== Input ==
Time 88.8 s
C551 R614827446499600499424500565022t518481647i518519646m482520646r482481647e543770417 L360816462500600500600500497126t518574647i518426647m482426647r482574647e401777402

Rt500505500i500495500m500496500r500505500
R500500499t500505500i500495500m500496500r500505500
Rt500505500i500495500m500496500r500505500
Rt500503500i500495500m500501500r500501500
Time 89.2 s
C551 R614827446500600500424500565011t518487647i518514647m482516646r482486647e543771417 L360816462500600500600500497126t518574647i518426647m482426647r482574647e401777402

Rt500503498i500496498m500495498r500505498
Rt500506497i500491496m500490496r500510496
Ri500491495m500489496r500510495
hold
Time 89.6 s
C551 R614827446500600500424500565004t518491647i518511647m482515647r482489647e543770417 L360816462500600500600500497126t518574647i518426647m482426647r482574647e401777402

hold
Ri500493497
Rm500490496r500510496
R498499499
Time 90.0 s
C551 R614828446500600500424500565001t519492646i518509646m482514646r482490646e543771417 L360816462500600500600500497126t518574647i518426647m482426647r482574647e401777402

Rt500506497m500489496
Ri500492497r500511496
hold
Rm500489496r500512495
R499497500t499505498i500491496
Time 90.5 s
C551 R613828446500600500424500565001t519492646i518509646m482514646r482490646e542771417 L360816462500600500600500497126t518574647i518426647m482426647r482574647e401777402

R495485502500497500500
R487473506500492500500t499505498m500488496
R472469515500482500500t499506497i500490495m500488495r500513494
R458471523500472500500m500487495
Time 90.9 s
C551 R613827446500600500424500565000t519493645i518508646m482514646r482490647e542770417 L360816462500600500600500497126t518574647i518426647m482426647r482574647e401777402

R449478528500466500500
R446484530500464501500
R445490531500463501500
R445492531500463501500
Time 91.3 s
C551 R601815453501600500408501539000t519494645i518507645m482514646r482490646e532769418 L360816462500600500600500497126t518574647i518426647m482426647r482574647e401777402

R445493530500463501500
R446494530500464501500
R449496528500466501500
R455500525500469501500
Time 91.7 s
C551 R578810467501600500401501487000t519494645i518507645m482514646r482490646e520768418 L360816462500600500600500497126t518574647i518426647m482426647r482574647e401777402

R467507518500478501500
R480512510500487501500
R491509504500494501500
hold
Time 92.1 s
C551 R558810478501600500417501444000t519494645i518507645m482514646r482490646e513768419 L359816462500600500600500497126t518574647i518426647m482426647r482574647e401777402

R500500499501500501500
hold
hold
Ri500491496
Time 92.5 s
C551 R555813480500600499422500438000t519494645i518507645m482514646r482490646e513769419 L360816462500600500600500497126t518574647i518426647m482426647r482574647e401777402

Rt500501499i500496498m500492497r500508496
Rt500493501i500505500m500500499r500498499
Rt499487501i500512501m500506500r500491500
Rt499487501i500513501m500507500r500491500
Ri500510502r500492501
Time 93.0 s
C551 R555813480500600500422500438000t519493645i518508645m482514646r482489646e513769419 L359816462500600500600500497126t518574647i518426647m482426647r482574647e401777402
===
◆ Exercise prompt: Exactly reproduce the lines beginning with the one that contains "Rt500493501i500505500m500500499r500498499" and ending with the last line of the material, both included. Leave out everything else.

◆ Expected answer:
Rt500493501i500505500m500500499r500498499
Rt499487501i500512501m500506500r500491500
Rt499487501i500513501m500507500r500491500
Ri500510502r500492501
Time 93.0 s
C551 R555813480500600500422500438000t519493645i518508645m482514646r482489646e513769419 L359816462500600500600500497126t518574647i518426647m482426647r482574647e401777402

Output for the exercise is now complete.